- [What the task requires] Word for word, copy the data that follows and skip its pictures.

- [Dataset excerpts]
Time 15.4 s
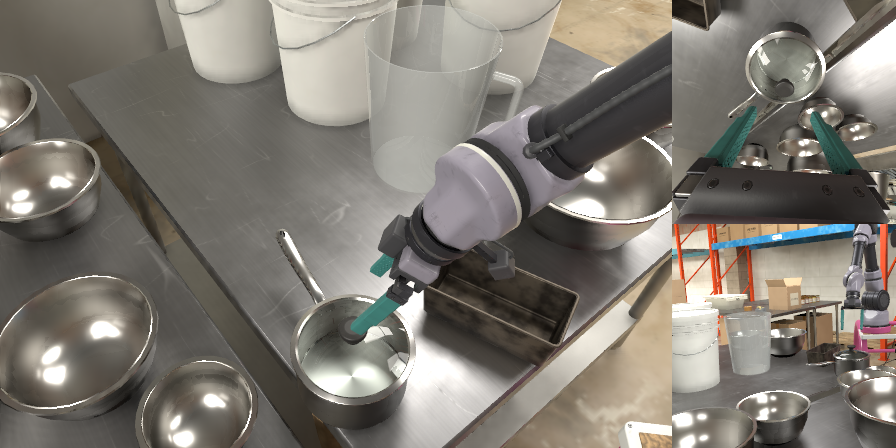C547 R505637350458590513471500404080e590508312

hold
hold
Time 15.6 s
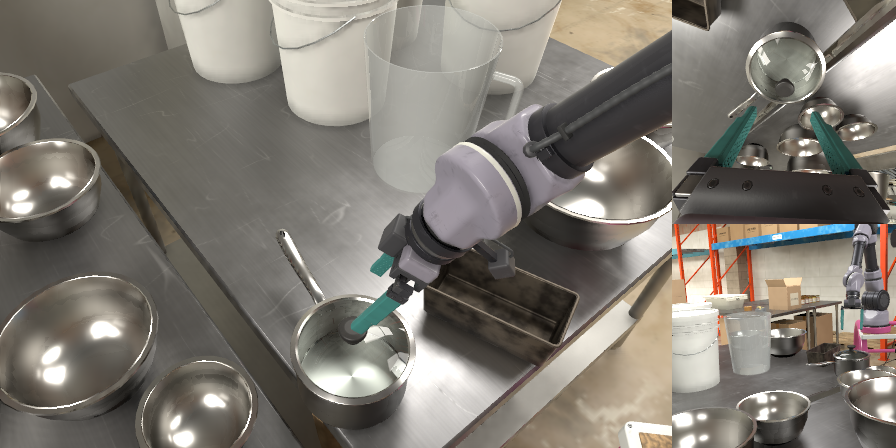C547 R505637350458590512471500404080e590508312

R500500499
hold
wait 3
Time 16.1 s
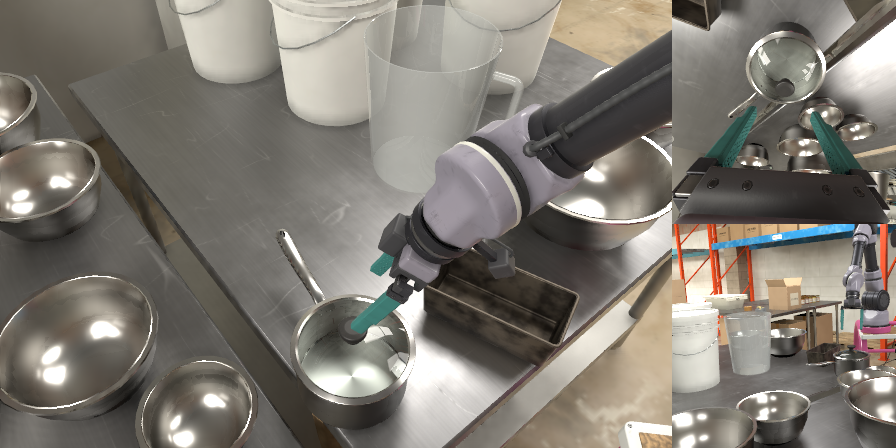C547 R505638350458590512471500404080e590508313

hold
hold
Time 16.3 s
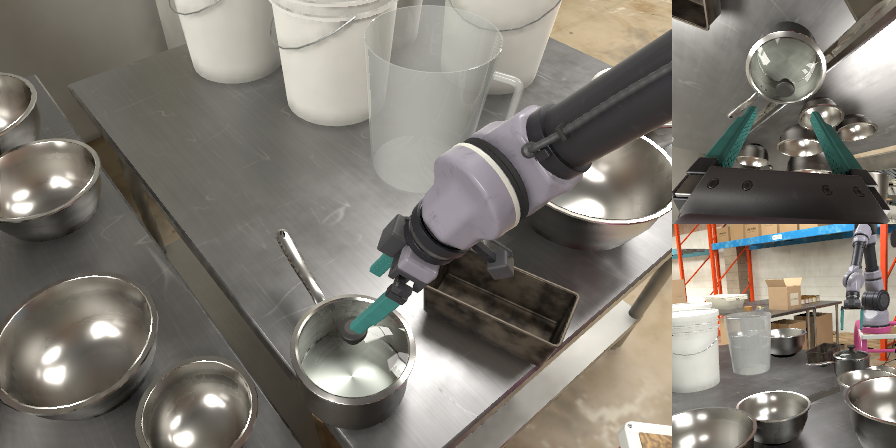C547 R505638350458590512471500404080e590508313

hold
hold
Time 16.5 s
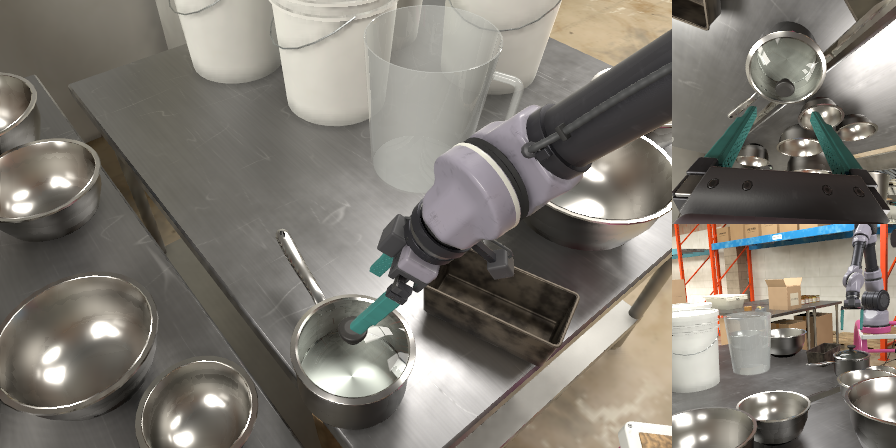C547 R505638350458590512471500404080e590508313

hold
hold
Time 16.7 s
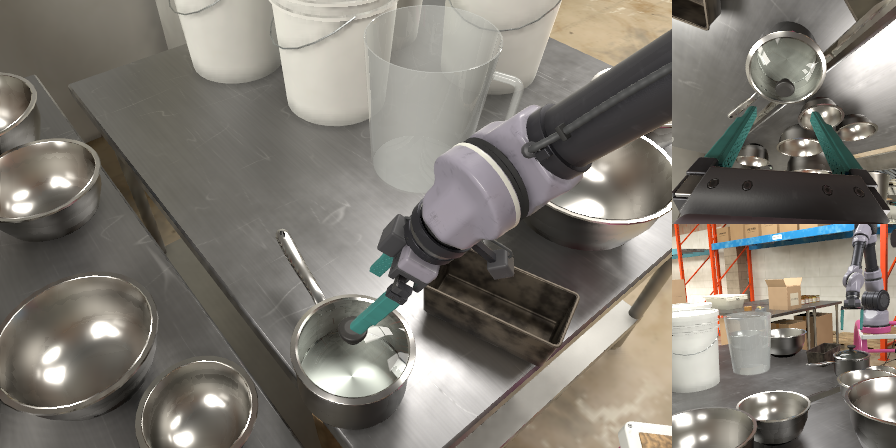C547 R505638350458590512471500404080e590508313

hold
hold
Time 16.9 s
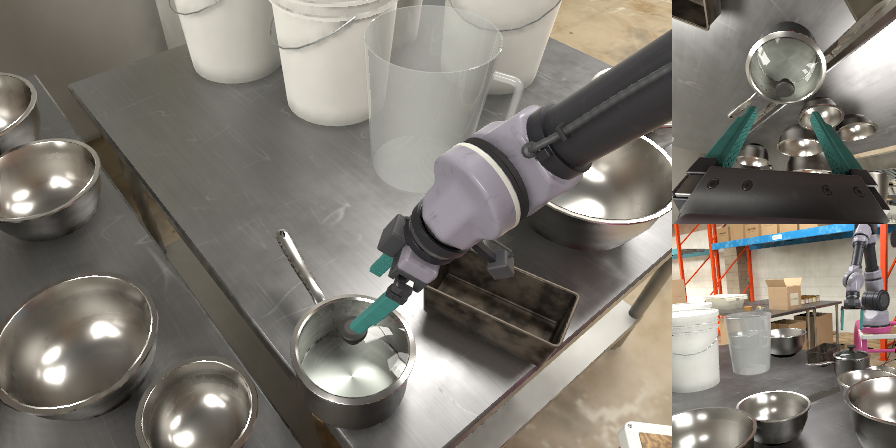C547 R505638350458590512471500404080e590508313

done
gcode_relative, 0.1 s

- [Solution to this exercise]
Time 15.4 s
C547 R505637350458590513471500404080e590508312

hold
hold
Time 15.6 s
C547 R505637350458590512471500404080e590508312

R500500499
hold
wait 3
Time 16.1 s
C547 R505638350458590512471500404080e590508313

hold
hold
Time 16.3 s
C547 R505638350458590512471500404080e590508313

hold
hold
Time 16.5 s
C547 R505638350458590512471500404080e590508313

hold
hold
Time 16.7 s
C547 R505638350458590512471500404080e590508313

hold
hold
Time 16.9 s
C547 R505638350458590512471500404080e590508313

done
gcode_relative, 0.1 s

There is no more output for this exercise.